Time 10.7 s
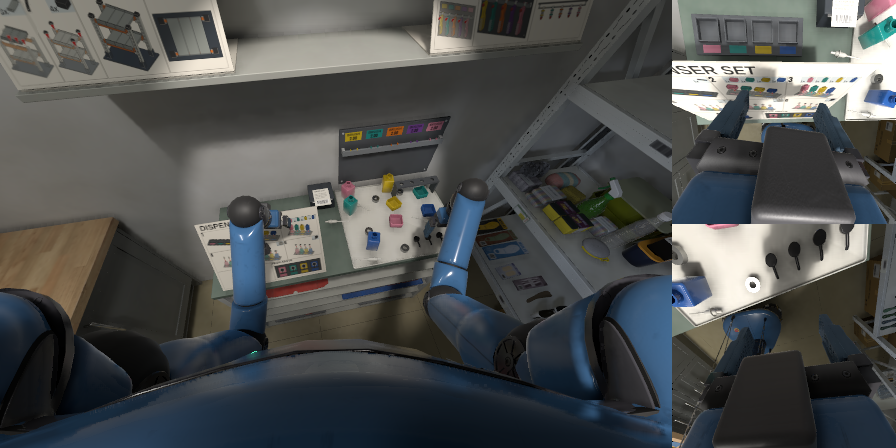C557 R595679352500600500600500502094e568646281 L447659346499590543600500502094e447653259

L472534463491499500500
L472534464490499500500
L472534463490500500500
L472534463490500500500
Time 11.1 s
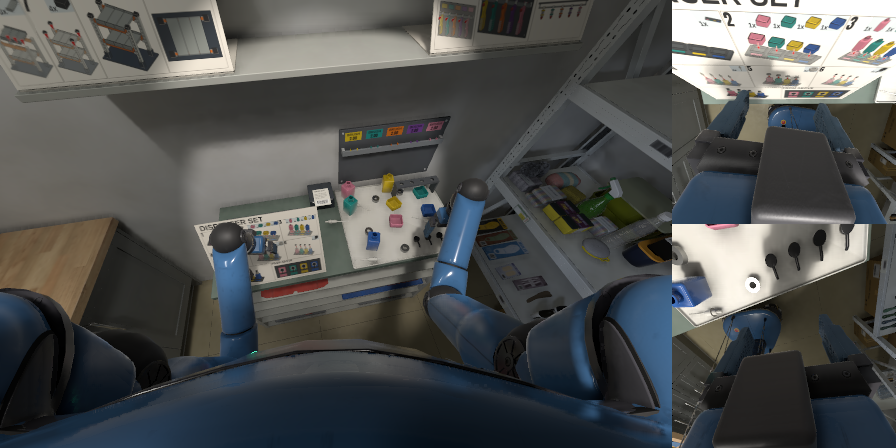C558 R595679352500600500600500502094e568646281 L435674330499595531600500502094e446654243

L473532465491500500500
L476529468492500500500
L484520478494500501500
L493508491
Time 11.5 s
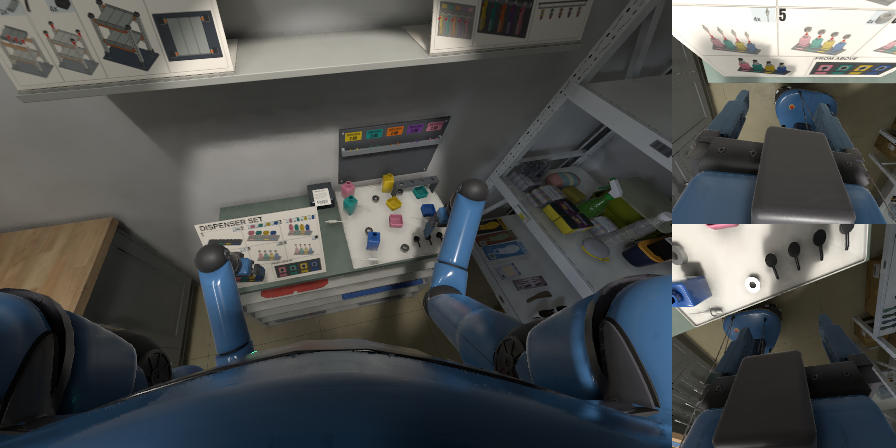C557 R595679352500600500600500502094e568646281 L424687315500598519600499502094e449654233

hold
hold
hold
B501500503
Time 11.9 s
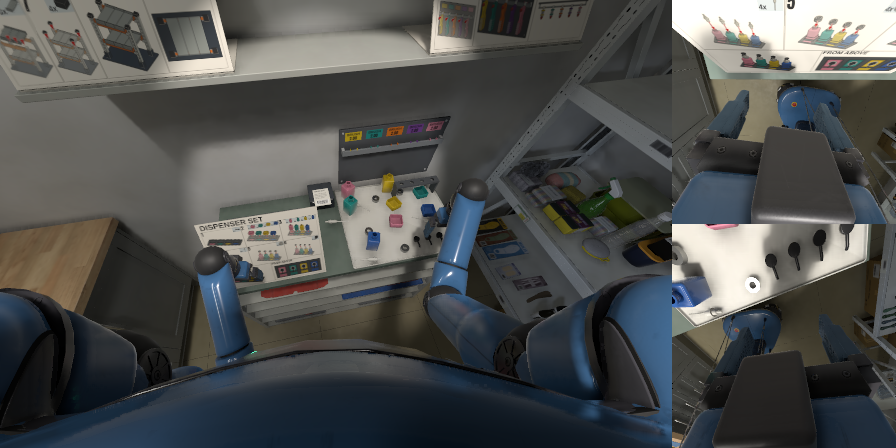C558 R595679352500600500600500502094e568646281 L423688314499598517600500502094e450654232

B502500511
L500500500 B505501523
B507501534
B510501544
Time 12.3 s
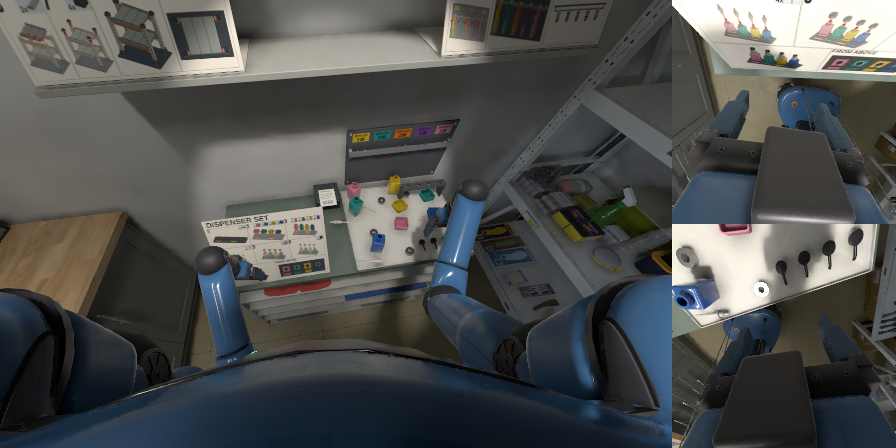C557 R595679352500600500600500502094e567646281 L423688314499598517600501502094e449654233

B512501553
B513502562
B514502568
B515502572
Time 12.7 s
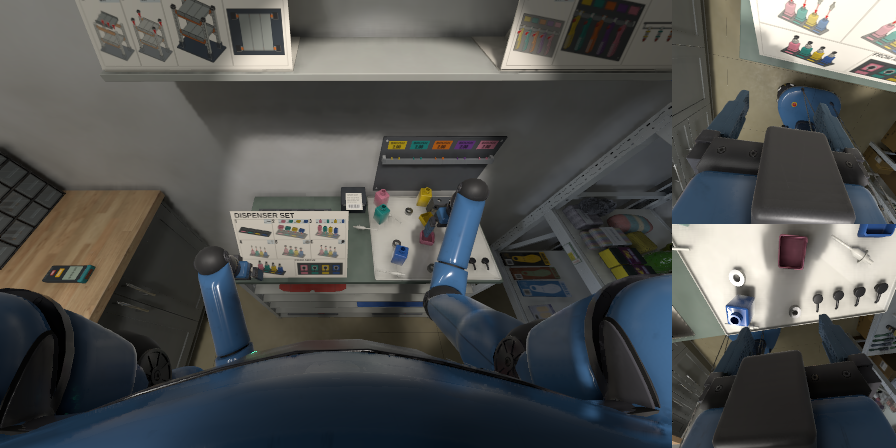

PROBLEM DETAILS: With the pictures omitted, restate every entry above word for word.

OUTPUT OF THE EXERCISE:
Time 10.7 s
C557 R595679352500600500600500502094e568646281 L447659346499590543600500502094e447653259

L472534463491499500500
L472534464490499500500
L472534463490500500500
L472534463490500500500
Time 11.1 s
C558 R595679352500600500600500502094e568646281 L435674330499595531600500502094e446654243

L473532465491500500500
L476529468492500500500
L484520478494500501500
L493508491
Time 11.5 s
C557 R595679352500600500600500502094e568646281 L424687315500598519600499502094e449654233

hold
hold
hold
B501500503
Time 11.9 s
C558 R595679352500600500600500502094e568646281 L423688314499598517600500502094e450654232

B502500511
L500500500 B505501523
B507501534
B510501544
Time 12.3 s
C557 R595679352500600500600500502094e567646281 L423688314499598517600501502094e449654233

B512501553
B513502562
B514502568
B515502572
Time 12.7 s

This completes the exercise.